Search code examples
amazon-web-servicesaws-glueaws-step-functions

aws glue job dependency in step function


I've created 2 glue jobs (gluejob1, gluejob2).

I want create a dependency as gluejob2 should run only after gluejob1 is completed.

To orchestrate this, I created a step function with below definition:

 {
  "gluejob1": {
    "Type": "Task",
    "Resource": "gluejob1.Arn",
    "Comment": "Glue job1.",
    "Next": "gluejob2"
  },

  "gluejob2": {
    "Type": "Task",
    "Resource": "gluejob2.Arn",
    "Comment": "TGlue job2.",
    "Next": "Gluejob2 Finished Loading"
  },
  "Gluejob2 Finished Loading": {
    "Type": "Pass",
    "Result": "",
    "End": true
  }
}

When I execute this step function, state function calls it a success the moment it triggers the Gluejob1 and moves on to trigger gluejob2.

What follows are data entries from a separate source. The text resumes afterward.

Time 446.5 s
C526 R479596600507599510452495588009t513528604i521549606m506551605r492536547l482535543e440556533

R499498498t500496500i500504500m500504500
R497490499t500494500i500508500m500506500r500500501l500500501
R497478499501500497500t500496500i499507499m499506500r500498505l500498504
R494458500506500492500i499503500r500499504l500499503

I'm wondering if there is a possibility to run gluejob2 only after gluejob1 completes.


Solution

  • You can invoke Glue job from StepFunction synchronously so that it will wait for job completion:

    {
      "StartAt": "gluejob1",
      "States": {
        "gluejob1": {
          "Type": "Task",
          "Resource": "arn:aws:states:::glue:startJobRun.sync",
          "Parameters": {
            "JobName.$": "ETLJobName1"
          },
          "Next": "gluejob2"
        },
        "gluejob2": {
          "Type": "Task",
          "Resource": "arn:aws:states:::glue:startJobRun.sync",
          "Parameters": {
            "JobName.$": "ETLJobName2"
          },
          "Next": "Gluejob2 Finished Loading"
        },
        "Gluejob2 Finished Loading": {
          "Type": "Pass",
          "Result": "",
          "End": true
        }
    }